Financial performance of UMH before the real estate crash of 2007

The 2007 collapse of the commercial estate business had been predicted by many RIETs. UMH as one of them had started showing signs of collapse due to many losses that it was incurring. This was majorly due to a decrease in the prices of houses in the U.S in 2006 and 2007. Although the UMH has been performing fairly in its RIET business, it has no more assets to secure itself from the house bubbling effect that was approaching. its many householders had huge debts that steered its downfall in 2007 (Hardin III, 2010). An increase in the loan rate in the early 2000s had shied away UMH in redeeming itself by taking loans to sustain itself during the house bubbling effect of 2007 in the U.S. Its performance was thus deteriorating drastically till the federal government intervenes to rescue real estate business from the verge of collapsing.

Financial performance of UMH after the real estate crash of 2007

After the house bubbling in the U.S, there has been a steep increase in the performance of the UMH. This is due so as to prevent a future collapse of the business and be the victim of irregular loan rates variation in the financing policy of the U.S. After commercial estate business picked up in 2012 when the federal government intervenes to rescue the U.S economy from collapsing, the UMH made several opportunistic moves to liberate itself (Munnell, 2014).

UMH resolved in buying more real estates in the northern states to as to increase its business. In 2011 it had bought an additional 40 home communities and develops over 8900 new house sites. With the same trend to increase its ownership, UMH had more than 100 communities across the northern states of the U.S and around 18,000 house sites in place by 2016. This drastic increase in the holdings by the UMH leads to its great performance in the last decade (Schelkle, 2012). This great performance made UMH received various awards such as the 2018 award for being the best manufacturing and land leasing company in the U.S.

Future of REITs as a financial tool in real estate

The REITs will still be a viable investment tool in the commercial estate business in the U.S. this is due to its purpose that has seen thriving greatly in the business over the last period. The strategic plans to set a platform of equity in income generated properties have attracted many investors in the real estate business. It is clear to us that the higher the investors, the high the available money for purchasing the property income generated assets and thus the growth of such business. This, therefore, implies that the increase in investors, the decline of REITs is thus far from the horizon which will not occur very easily.

References:

Block, R. L. (2011). Investing in REITs: real estate investment trusts (Vol. 141).
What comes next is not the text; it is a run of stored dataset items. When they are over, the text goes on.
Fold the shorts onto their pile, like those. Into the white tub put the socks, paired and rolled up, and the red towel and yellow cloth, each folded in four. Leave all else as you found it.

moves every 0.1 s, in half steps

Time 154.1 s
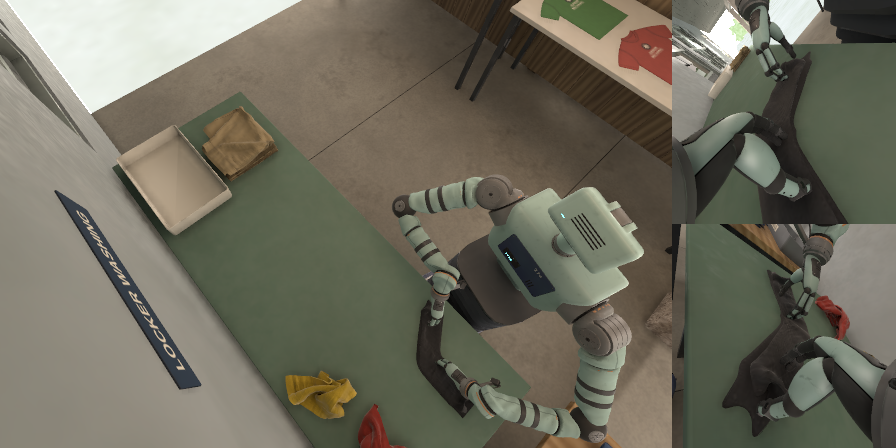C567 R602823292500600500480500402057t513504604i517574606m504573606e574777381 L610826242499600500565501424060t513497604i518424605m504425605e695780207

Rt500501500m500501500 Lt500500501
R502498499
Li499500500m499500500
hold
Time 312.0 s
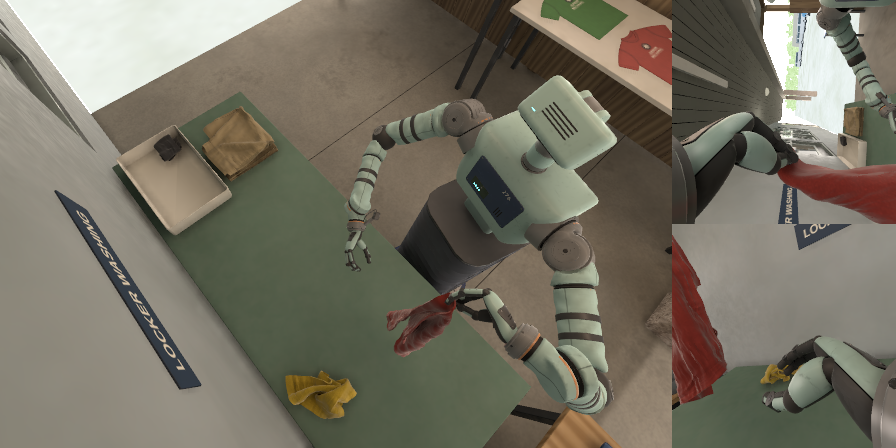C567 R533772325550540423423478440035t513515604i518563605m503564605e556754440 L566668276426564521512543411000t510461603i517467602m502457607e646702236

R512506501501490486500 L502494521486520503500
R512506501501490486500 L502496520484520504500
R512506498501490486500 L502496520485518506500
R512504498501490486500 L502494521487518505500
John Wiley & Sons.

Ellen, I. G., Tye, J. N., & Willis, M. A. (2011). The secondary market for housing finance in the United States: A brief overview. In The American Mortgage System: Crisis and Reform (pp. 7-25). University of Pennsylvania Press.

Hardin III, W. G., & Wu, Z. (2010). Banking relationships and REIT capital structure. Real Estate Economics38(2), 257-284.

Munnell, A. H., & Sass, S. A. (2014). The government’s redesigned reverse mortgage program. Center for Retirement Research at Boston College14(1), 1-6.

Schelkle, W. (2012). A crisis of what? Mortgage credit markets and the social policy of promoting homeownership in the United States and in Europe. Politics & society40(1), 59-80.